Потрясенный тем, что человеческая жизнь в глазах некоторых людей может быть оценена пятью рублями, пытаясь как–то устоять в своем мнении о том, как и зачем человеку жить, он вдруг раскрывает для себя то, что раньше чувствовал, может быть, подсознательно: погоня за “прелестями” бытовых удобств – мелочность, суета, в которую люди погружаются для того, чтобы забыть о смерти, отодвинуть от себя “стихии”. Машинист не отвергает этого способа жить, оправдывает его, но спокойствие его все–таки явно поколеблено в финале пьесы. Вот как пишет об этом Наталия Пашкина: “Машинист вдруг с предельной очевидностью осознает обидную ординарность своей собственной, казавшейся прежде такой достойной жизни.
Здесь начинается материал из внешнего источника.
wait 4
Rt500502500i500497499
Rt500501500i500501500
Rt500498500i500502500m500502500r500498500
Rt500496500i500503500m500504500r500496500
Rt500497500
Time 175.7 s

Вынужденный убеждать осерчавшего на весь белый свет мужика, что жить все–таки стоит, и апеллируя к личному опыту в качестве примера для доказательства этой мысли, Машинист с ужасом осознает несостоятельность своих доводов. Не только отчаявшегося самоубийцу, но и себя самого убедить он не может, поскольку не было вдохновения, не было ярких поступков и больших страстей, не было огня любви и самопожертвования, а значит, не было настоящего счастья в его, казавшейся такой правильной и честной, жизни”.
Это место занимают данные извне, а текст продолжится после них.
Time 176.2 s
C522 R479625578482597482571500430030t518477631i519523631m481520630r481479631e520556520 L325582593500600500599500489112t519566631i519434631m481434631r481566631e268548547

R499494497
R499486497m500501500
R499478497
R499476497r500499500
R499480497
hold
Дополните ремарками финал пьесы, покажите состояние Машиниста и Мужика. Что стоит за двумя последними репликами того и другого?

Попытайтесь объяснить мое название урока. Считаете ли вы, что оно отражает тему состоявшегося разговора?

Хотела ли Н. Садур своим произведением призвать читателя “сверяться” в мыслях и делах с “небом”? Поразмышляйте об этом в сочинении! Тема: “Взгляни на небо?”. А вторая тема: “Что, по мнению Нины Садур, дает человеку счастье?”